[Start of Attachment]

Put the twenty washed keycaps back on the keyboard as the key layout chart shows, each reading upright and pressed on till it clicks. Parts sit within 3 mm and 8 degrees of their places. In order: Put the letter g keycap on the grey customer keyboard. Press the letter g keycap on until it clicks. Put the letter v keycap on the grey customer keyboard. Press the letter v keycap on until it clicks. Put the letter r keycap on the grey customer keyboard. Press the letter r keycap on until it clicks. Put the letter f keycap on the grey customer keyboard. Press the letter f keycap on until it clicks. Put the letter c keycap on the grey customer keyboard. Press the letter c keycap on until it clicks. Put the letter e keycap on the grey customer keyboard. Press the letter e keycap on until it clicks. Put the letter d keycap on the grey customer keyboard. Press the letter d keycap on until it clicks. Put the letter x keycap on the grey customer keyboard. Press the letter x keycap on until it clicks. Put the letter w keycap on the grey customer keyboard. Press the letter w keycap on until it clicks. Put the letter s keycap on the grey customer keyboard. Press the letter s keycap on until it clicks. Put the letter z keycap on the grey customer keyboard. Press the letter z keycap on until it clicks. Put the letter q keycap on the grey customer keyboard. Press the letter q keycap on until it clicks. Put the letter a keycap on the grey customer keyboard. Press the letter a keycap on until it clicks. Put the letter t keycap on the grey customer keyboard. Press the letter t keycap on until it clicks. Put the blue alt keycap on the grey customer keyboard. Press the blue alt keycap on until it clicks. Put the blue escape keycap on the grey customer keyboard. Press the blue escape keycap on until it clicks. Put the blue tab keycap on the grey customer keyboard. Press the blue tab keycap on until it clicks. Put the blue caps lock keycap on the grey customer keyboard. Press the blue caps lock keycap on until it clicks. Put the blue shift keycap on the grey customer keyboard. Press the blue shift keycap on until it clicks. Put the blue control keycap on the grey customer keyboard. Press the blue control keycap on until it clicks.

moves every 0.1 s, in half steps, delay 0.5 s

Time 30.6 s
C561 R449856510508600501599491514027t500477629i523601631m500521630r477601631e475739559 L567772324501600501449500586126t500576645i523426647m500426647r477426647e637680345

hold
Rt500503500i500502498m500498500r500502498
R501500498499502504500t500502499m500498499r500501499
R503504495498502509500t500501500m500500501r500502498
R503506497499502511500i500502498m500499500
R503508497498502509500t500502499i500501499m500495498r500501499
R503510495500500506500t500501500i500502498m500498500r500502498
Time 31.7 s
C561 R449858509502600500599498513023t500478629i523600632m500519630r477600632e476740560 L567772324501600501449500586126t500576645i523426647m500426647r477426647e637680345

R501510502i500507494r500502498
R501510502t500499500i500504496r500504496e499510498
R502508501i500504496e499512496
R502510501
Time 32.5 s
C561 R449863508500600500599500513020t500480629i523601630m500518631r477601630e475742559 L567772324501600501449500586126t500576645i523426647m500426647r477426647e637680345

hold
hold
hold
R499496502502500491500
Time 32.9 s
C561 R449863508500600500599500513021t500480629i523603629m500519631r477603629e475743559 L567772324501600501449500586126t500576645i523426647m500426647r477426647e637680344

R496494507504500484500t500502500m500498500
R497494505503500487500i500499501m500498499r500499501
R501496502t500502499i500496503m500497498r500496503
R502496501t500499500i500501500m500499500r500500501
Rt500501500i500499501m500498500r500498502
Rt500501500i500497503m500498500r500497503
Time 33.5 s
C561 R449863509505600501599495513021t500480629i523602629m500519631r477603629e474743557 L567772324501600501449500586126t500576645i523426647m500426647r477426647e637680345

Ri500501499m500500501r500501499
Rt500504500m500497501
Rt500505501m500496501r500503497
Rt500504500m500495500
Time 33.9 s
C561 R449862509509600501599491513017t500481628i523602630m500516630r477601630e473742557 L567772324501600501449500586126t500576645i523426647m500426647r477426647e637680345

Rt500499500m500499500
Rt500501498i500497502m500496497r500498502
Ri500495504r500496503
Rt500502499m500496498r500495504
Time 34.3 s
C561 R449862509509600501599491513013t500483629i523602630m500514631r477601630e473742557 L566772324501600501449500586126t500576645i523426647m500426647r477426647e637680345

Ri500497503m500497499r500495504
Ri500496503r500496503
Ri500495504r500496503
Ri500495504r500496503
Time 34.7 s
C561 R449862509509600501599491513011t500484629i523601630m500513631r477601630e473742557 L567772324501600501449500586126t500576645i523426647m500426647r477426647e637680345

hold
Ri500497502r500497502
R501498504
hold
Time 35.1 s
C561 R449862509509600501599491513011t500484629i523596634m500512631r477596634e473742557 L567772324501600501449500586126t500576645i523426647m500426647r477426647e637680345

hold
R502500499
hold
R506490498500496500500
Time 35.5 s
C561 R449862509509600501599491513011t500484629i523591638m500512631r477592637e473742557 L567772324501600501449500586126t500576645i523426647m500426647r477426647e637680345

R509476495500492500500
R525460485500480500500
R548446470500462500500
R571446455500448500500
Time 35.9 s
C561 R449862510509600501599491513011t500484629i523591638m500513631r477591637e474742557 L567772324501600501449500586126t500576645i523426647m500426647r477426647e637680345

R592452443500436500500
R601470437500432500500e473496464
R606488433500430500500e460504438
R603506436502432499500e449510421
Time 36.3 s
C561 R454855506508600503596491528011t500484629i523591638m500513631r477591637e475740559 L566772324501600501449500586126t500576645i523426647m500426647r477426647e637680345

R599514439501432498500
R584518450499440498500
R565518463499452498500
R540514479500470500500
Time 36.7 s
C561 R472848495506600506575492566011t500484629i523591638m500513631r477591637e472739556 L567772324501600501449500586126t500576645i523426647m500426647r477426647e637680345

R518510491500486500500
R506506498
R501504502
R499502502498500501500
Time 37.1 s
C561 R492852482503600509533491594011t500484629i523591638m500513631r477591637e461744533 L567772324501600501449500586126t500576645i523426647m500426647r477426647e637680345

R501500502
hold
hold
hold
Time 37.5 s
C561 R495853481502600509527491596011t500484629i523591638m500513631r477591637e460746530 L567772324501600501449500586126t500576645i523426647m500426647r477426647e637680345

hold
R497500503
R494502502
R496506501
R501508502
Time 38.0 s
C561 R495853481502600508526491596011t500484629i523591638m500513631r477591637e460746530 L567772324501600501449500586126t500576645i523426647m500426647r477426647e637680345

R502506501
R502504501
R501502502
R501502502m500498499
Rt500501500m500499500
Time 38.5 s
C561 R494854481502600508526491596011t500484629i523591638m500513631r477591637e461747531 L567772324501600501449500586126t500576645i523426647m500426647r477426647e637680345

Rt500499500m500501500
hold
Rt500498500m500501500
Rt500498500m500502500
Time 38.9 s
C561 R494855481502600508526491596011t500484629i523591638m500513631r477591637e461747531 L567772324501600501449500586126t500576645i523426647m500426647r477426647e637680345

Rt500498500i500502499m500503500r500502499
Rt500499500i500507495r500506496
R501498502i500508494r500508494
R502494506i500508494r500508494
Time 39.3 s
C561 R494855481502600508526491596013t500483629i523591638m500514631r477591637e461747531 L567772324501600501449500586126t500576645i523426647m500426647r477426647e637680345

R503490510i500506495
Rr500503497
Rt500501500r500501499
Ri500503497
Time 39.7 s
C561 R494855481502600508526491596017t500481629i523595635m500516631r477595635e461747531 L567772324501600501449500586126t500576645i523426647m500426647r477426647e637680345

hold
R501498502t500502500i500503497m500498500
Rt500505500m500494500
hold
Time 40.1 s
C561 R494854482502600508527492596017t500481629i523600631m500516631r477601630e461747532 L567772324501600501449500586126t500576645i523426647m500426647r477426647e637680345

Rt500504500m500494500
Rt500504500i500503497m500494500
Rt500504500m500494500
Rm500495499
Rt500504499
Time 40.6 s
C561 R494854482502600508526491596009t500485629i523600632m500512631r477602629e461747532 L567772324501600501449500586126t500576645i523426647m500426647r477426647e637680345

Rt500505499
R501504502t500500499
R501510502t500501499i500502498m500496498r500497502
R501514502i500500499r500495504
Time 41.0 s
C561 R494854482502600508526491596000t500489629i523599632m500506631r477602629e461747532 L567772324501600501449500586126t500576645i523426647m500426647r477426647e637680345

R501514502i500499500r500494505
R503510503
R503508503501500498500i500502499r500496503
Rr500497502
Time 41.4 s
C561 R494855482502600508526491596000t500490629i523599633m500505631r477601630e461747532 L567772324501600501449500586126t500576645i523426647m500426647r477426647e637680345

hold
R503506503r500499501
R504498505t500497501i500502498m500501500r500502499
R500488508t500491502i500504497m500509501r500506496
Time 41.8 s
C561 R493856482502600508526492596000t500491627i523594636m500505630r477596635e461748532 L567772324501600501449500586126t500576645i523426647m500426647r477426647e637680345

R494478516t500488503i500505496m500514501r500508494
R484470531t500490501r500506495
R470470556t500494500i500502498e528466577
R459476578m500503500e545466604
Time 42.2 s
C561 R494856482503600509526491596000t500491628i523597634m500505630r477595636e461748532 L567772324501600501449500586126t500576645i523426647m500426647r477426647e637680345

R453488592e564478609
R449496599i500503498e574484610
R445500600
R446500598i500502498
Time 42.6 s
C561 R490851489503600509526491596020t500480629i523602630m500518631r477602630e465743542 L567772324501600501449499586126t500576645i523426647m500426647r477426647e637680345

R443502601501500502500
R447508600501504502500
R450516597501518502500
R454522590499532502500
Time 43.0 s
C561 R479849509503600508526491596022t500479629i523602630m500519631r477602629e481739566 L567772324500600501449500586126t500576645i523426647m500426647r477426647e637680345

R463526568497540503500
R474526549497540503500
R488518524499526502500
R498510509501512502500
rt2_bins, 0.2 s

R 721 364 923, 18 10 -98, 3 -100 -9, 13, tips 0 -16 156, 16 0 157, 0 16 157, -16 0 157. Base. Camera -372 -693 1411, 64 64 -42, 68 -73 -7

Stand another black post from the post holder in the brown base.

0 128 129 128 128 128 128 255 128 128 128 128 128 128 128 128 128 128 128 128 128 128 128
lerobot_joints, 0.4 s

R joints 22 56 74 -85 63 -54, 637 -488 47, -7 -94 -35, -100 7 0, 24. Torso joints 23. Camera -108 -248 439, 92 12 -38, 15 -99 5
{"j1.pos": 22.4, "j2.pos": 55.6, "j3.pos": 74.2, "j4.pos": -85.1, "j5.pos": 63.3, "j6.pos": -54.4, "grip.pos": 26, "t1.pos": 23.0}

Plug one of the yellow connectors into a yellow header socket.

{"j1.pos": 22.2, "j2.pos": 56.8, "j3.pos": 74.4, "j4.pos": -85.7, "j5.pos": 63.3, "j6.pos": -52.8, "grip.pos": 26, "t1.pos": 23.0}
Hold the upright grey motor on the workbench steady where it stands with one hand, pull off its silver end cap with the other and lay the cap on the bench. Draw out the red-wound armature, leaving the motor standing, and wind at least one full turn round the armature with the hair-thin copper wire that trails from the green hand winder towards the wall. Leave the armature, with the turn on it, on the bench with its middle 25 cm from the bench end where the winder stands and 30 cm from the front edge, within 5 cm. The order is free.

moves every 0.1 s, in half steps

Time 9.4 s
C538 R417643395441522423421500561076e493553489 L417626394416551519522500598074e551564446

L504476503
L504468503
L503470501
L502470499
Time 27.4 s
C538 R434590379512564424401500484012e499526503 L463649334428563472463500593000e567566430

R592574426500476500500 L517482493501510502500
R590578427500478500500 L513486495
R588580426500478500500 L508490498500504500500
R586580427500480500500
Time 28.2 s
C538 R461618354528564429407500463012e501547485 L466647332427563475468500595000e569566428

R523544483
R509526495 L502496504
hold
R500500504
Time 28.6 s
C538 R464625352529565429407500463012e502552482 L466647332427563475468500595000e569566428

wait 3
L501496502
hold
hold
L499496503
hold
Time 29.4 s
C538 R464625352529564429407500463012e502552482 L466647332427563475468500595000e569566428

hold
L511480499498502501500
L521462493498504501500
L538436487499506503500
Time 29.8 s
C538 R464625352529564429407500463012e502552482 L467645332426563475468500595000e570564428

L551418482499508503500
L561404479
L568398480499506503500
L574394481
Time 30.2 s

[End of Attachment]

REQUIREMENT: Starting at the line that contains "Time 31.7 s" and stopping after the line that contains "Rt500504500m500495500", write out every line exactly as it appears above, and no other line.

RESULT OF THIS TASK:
Time 31.7 s
C561 R449858509502600500599498513023t500478629i523600632m500519630r477600632e476740560 L567772324501600501449500586126t500576645i523426647m500426647r477426647e637680345

R501510502i500507494r500502498
R501510502t500499500i500504496r500504496e499510498
R502508501i500504496e499512496
R502510501
Time 32.5 s
C561 R449863508500600500599500513020t500480629i523601630m500518631r477601630e475742559 L567772324501600501449500586126t500576645i523426647m500426647r477426647e637680345

hold
hold
hold
R499496502502500491500
Time 32.9 s
C561 R449863508500600500599500513021t500480629i523603629m500519631r477603629e475743559 L567772324501600501449500586126t500576645i523426647m500426647r477426647e637680344

R496494507504500484500t500502500m500498500
R497494505503500487500i500499501m500498499r500499501
R501496502t500502499i500496503m500497498r500496503
R502496501t500499500i500501500m500499500r500500501
Rt500501500i500499501m500498500r500498502
Rt500501500i500497503m500498500r500497503
Time 33.5 s
C561 R449863509505600501599495513021t500480629i523602629m500519631r477603629e474743557 L567772324501600501449500586126t500576645i523426647m500426647r477426647e637680345

Ri500501499m500500501r500501499
Rt500504500m500497501
Rt500505501m500496501r500503497
Rt500504500m500495500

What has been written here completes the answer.